Mental model (quick)
Imagine a dim room with a noisy meter. Your model is the meter. The world is the room. You never see the true value directly; you see noisy readings. Instead of guessing a single value, keep a distribution that says where the true value likely is. Then choose the action that does best on average under that distribution.
Core tools and terms
- Likelihood: probability of observed data given parameters.
- Posterior: updated belief over parameters after seeing data.
- Predictive interval: range where a future data point is likely to fall.
- Calibration: predicted probabilities match observed frequencies.
- Conditional independence: simplifies models (e.g., Naive Bayes).
- Expected loss: sum of outcomes weighted by their probabilities.
- MCAR/MAR/MNAR: missingness mechanisms; model them to avoid bias.
Worked examples
1) Cost-sensitive threshold for a spam filter
Suppose P(spam|x) = p. Costs: false positive (marking real mail as spam) c_fp = 1, false negative (missing spam) c_fn = 5.
- If you predict "spam": expected cost = c_fp × (1 − p)

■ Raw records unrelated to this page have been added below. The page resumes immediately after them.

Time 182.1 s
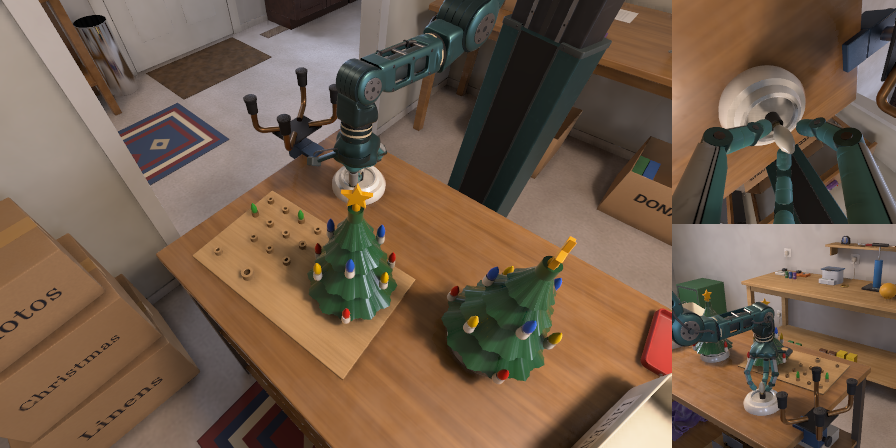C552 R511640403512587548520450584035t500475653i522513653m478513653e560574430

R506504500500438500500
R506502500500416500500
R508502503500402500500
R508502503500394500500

- If you predict "not spam": expected cost = c_fn × p
Choose "spam" when c_fp(1 − p) ≤ c_fn p → p ≥ c_fp / (c_fp + c_fn) = 1 / (1 + 5) ≈ 0.167. The optimal threshold is ~0.167, not 0.5.
2) A/B test with a simple Bayesian update
Prior for conversion rate per variant: Beta(1,1). Observations:
- Variant A: 20 conversions / 200 visitors ⇒ posterior A ~ Beta(21,181), mean ≈ 0.104
- Variant B: 28 conversions / 200 visitors ⇒ posterior B ~ Beta(29,173), mean ≈ 0.144
Approximate each posterior as normal to compare means:
- Var(A) ≈ 0.000459, Var(B) ≈ 0.000606 → SD of difference ≈ 0.033
- Mean difference ≈ 0.040 → Z ≈ 1.21 ⇒ P(B > A) ≈ 0.89
Interpretation: B likely beats A, but not certain. If the upside justifies the risk, ship B; otherwise keep testing. This frames rollout as a decision under uncertainty, not a binary accept/reject.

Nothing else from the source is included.